I went to the Cub game last night with my family. It started out as a good game. Carlos Zambrano throwing for the Cubbies and Tim Hudson for the Braves. There was a double no-hitter through the first three innings. But then Zambrano gave up a couple runs. The Cubs got ‘em back though, tying the game at two until Kerry Wood gave up a two-run homer to Larry “Chipper” Jones. His second of the game. So the Cubs lost 4-2.

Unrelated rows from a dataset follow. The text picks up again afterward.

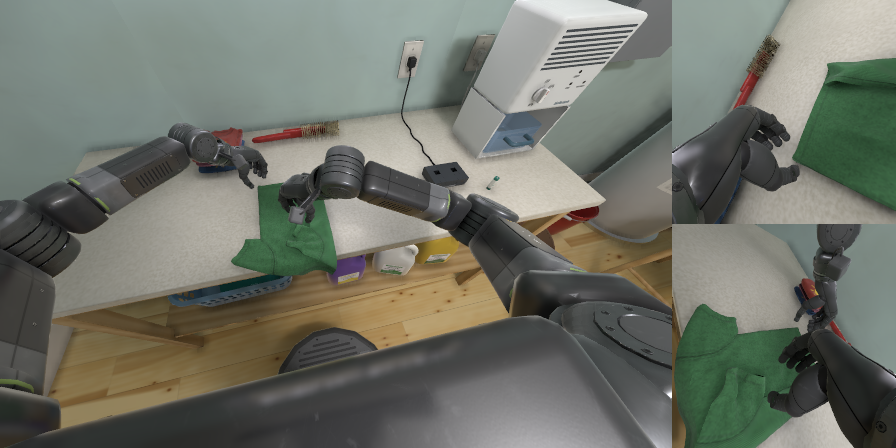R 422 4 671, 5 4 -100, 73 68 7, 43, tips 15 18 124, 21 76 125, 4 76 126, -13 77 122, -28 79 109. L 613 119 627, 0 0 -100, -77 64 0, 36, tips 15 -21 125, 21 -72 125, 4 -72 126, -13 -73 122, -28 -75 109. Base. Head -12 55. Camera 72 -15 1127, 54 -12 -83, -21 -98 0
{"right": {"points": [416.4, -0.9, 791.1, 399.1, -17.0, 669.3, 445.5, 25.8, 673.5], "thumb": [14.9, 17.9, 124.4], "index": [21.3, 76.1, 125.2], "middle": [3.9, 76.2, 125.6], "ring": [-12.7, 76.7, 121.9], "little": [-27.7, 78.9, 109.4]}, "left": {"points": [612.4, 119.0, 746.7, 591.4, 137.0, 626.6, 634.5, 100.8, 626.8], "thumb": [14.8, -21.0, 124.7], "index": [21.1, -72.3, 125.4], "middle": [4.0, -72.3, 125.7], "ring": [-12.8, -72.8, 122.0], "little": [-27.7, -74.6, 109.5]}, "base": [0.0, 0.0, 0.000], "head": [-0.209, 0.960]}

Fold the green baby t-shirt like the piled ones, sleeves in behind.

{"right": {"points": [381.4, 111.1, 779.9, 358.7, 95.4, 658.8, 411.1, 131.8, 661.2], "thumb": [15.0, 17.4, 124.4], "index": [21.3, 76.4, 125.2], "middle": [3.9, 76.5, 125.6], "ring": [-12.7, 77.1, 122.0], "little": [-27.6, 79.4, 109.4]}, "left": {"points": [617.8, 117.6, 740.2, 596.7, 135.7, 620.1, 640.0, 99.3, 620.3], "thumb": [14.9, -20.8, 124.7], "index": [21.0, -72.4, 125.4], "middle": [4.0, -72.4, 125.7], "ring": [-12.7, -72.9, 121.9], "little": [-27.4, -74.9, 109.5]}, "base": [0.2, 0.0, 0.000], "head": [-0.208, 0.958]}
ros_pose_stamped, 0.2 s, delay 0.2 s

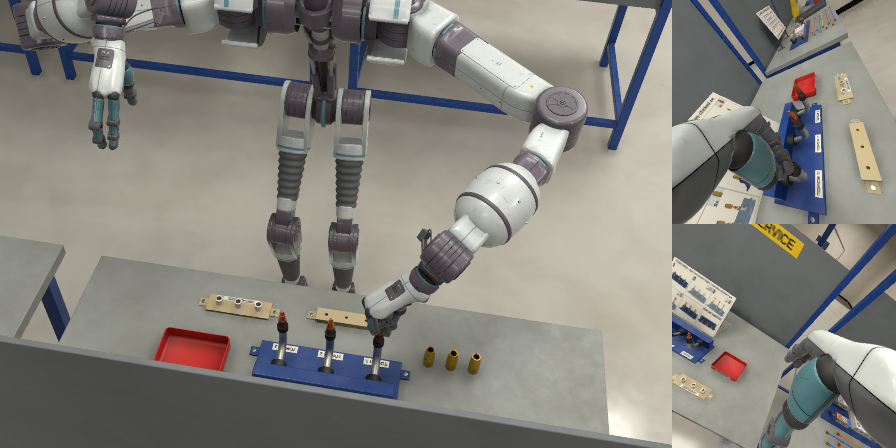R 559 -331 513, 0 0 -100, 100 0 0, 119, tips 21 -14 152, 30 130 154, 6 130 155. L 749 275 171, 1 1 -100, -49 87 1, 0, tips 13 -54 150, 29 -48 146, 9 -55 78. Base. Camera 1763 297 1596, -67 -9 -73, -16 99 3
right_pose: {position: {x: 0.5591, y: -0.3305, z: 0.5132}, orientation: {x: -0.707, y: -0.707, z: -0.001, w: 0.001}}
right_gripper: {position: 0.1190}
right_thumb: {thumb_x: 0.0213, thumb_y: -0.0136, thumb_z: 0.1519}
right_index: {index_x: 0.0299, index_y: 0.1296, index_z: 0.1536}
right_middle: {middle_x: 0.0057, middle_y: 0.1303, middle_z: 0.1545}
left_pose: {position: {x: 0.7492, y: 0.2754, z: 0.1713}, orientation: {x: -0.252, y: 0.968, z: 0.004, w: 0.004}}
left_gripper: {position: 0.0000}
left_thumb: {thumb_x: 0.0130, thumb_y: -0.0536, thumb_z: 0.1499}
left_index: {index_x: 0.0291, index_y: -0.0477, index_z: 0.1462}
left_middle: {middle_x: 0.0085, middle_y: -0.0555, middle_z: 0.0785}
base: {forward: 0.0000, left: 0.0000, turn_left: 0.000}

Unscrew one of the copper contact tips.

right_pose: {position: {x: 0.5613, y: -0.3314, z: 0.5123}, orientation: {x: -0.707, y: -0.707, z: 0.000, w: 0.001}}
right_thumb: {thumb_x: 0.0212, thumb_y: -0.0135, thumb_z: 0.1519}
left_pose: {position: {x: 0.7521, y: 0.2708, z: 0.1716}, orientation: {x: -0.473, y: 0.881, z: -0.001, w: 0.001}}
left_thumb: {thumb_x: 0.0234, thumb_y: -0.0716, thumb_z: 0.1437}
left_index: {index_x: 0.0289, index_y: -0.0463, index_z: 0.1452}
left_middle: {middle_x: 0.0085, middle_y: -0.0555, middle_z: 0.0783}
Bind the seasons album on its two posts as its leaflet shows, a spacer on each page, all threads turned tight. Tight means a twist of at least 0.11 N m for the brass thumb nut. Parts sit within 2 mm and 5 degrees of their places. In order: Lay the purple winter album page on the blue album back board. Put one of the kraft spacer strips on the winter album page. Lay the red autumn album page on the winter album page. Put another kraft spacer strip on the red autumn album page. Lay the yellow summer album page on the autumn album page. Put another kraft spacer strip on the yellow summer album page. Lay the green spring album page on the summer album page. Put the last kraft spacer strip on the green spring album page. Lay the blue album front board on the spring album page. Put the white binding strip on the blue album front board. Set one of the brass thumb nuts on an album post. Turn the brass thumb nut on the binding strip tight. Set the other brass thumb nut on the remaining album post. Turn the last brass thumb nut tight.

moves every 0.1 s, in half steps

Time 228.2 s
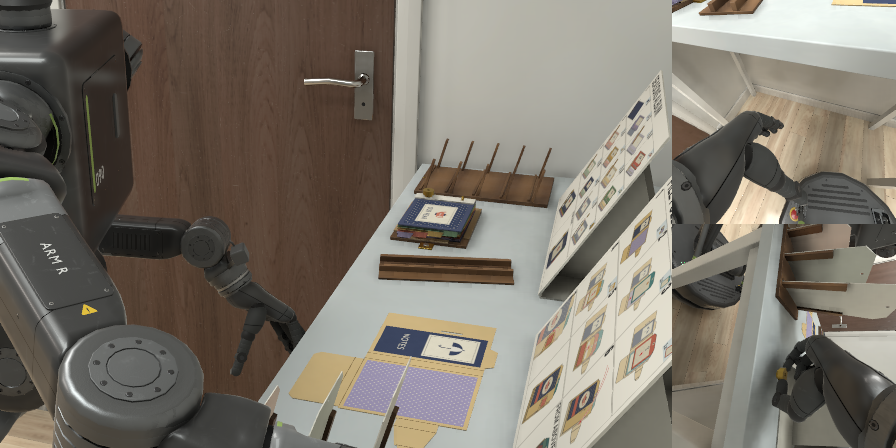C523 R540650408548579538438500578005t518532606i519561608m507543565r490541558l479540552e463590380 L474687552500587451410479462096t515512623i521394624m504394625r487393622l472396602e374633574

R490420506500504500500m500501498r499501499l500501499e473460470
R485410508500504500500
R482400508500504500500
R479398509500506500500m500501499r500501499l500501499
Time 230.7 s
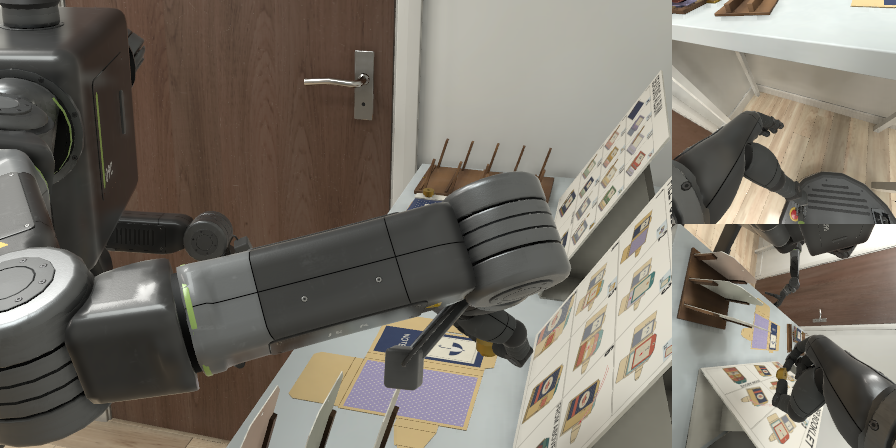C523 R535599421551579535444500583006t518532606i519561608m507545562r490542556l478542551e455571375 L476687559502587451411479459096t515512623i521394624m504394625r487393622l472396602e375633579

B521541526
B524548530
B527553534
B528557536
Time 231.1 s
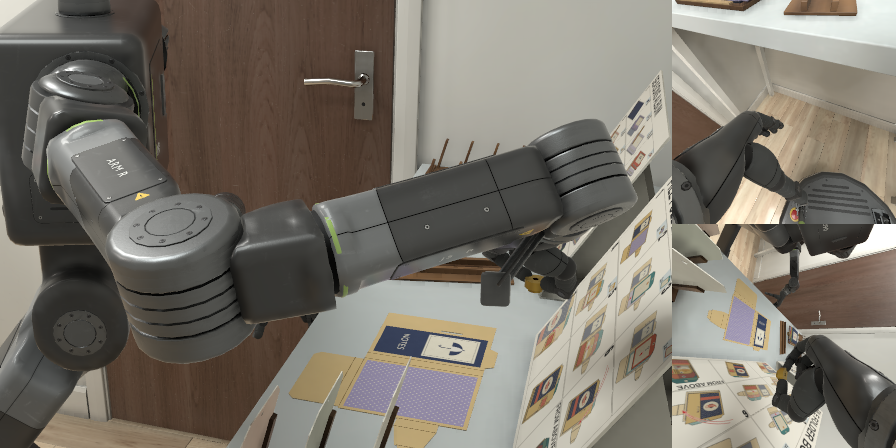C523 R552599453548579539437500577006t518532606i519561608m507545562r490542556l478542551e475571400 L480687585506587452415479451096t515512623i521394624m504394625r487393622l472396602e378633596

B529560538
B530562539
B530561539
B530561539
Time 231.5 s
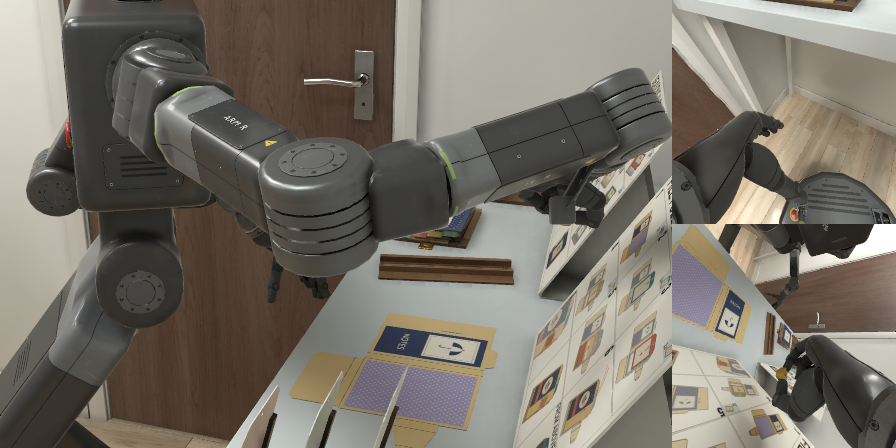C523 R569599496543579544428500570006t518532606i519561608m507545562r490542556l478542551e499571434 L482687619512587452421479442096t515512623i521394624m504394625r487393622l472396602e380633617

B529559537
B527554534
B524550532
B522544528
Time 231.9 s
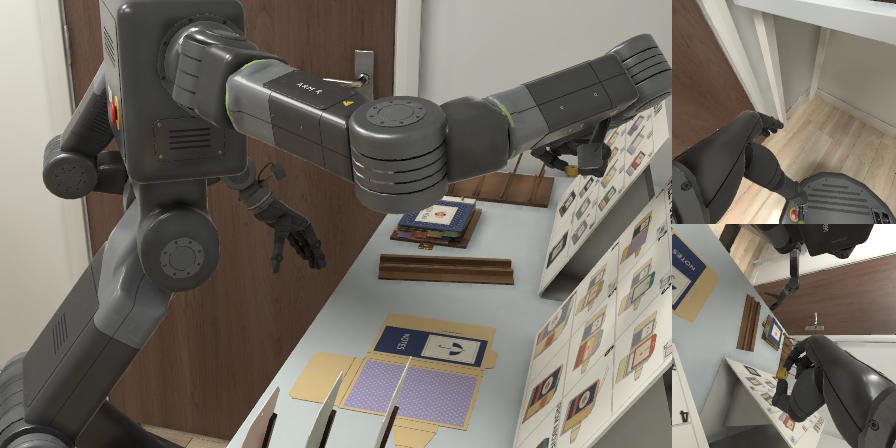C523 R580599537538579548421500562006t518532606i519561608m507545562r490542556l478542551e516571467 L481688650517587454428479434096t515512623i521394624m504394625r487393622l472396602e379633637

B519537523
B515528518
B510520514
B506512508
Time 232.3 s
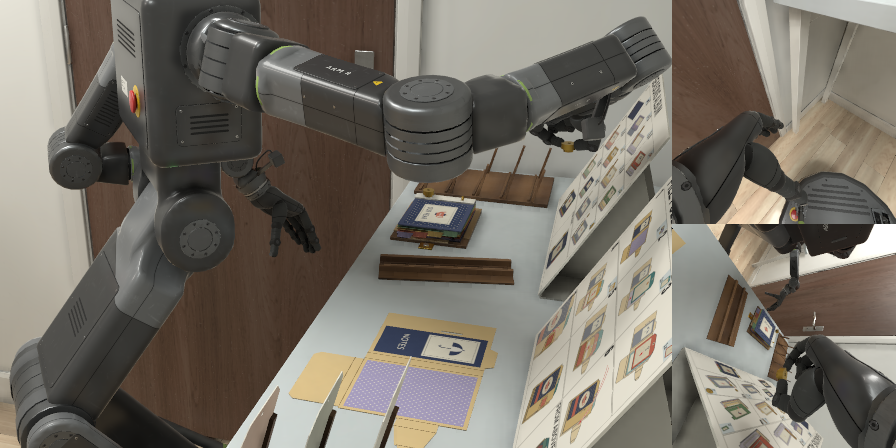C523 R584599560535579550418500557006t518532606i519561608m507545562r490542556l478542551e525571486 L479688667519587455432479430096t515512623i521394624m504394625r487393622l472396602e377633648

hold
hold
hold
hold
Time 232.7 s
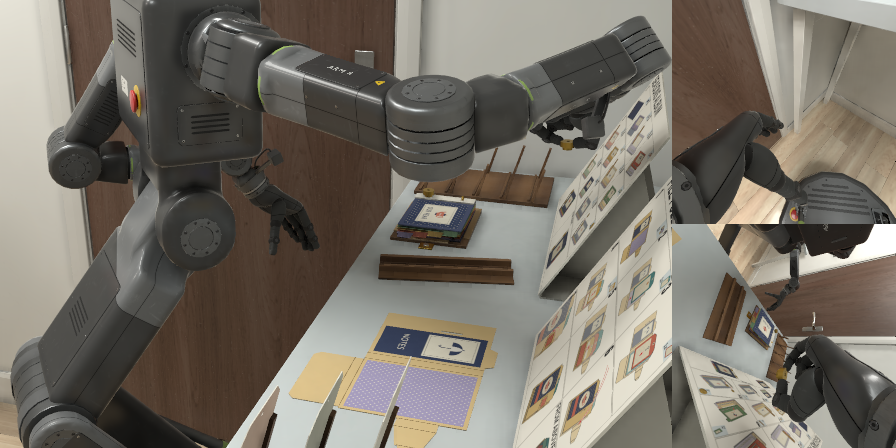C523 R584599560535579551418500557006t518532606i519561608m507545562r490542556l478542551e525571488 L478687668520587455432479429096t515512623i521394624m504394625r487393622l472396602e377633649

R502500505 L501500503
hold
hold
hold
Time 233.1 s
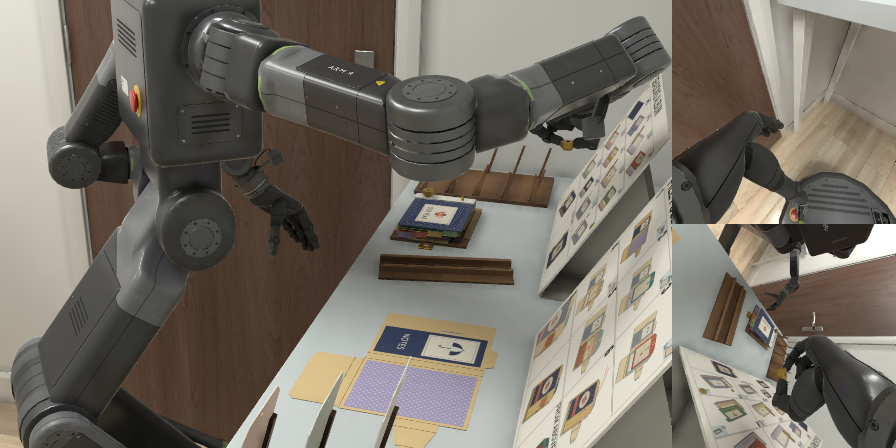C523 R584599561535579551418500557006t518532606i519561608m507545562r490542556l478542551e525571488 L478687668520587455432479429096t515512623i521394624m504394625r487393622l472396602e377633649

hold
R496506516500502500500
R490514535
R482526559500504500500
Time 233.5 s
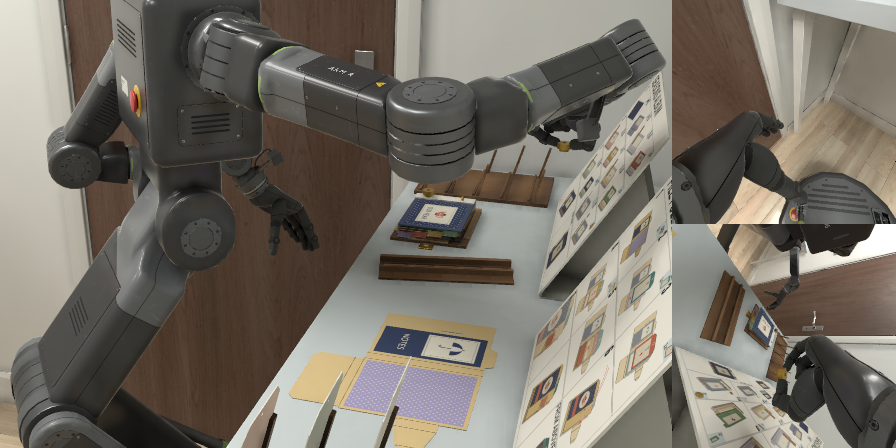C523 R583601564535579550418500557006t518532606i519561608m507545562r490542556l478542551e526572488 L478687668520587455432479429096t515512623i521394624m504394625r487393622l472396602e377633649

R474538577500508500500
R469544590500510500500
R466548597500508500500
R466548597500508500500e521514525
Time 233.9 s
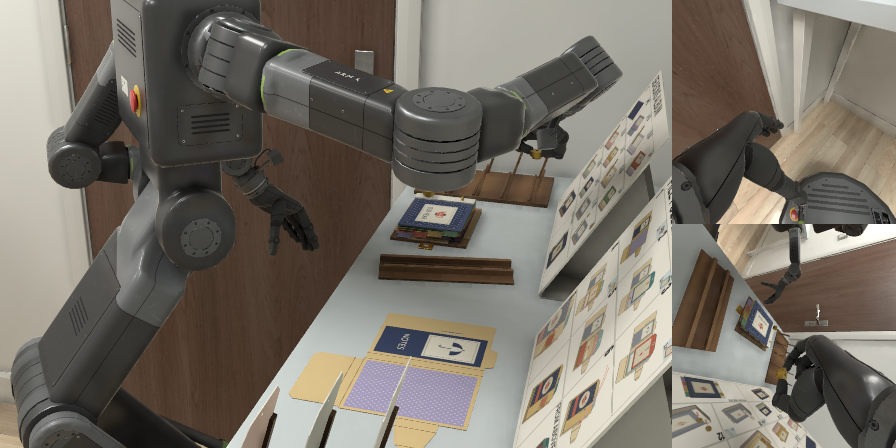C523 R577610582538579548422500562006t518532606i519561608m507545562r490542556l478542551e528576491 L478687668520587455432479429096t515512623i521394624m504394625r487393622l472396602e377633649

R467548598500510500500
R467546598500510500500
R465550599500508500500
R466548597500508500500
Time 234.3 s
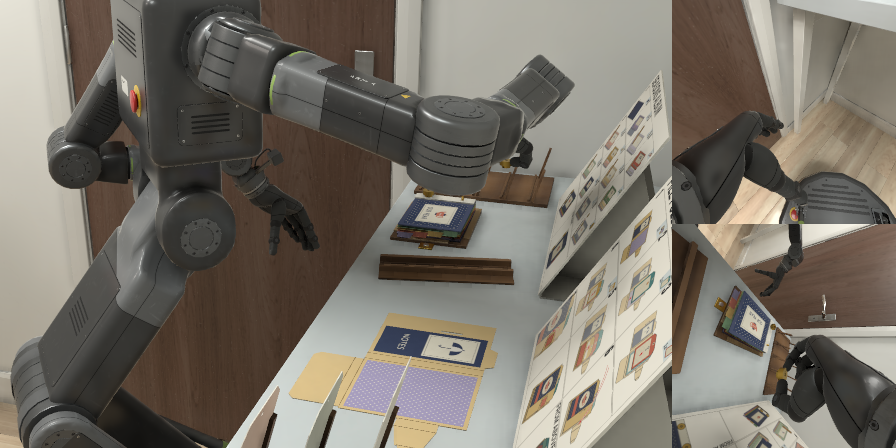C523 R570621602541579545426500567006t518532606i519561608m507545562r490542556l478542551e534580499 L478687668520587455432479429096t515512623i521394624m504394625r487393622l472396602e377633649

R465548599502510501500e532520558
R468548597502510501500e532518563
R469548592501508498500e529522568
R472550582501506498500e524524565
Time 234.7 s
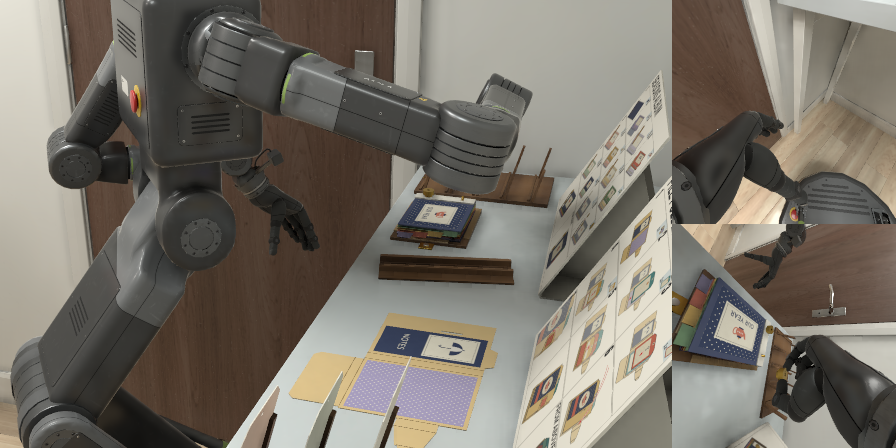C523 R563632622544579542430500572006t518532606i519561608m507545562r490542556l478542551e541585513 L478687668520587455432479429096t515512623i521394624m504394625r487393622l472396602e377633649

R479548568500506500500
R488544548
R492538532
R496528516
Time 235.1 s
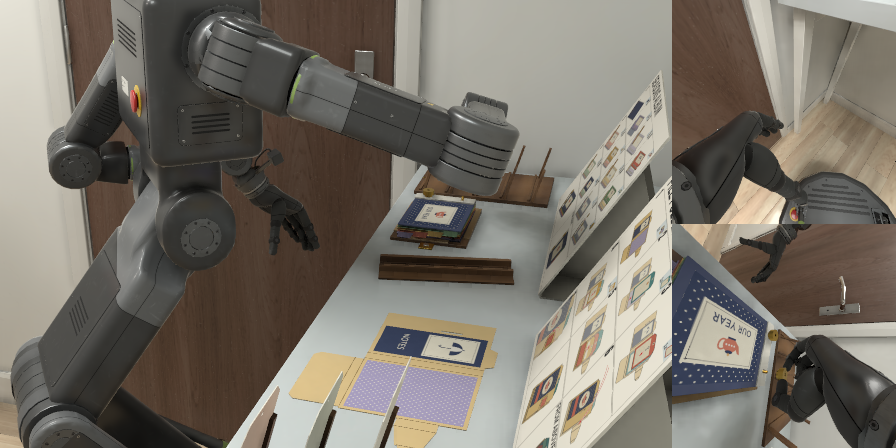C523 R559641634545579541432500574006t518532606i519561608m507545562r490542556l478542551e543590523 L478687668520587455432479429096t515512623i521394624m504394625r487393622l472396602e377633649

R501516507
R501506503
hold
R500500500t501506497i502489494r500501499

But the best part of the game was the fact that the Cubs were giving away limited edition Greg Maddux 300th win commemorative baseball gloves. I think they were giving away 300 of them. (See the connection? 300 wins for Maddux. 300 gloves. Clever, eh?) As you enter the ballpark an usher hands you a scratch card which tells you if you’re one of the lucky winners or not. I was not. None of us in our family were. We all scratched off losing cards.

BUT…there are a few second chance drawings that take place thoughout the game. Each card has a number on it and between certain innings they’ll have a drawing for another mitt. Unbelievably, my mom won. I can’t say I really remember ever seeing my mom don a baseball mitt, but you woulda thought she was Ozzie Smith once she went to pick up her winnings. It’s a shame a foul ball didn’t come our way, I’m pretty sure she woulda dove over several rows in order to get her new leather on that ball.

So I’m pretty sure she’s gonna make my dad go out and play catch with her now. Put some extra padding in your glove dad, Mom can bring the heat. Not to mention the two-and-half foot break she has on that curve.

I’m pretty sure if she’d come in to pitch in the eighth inning instead of Kerry Wood, Chipper Jones wouldn’t have put one in the seats.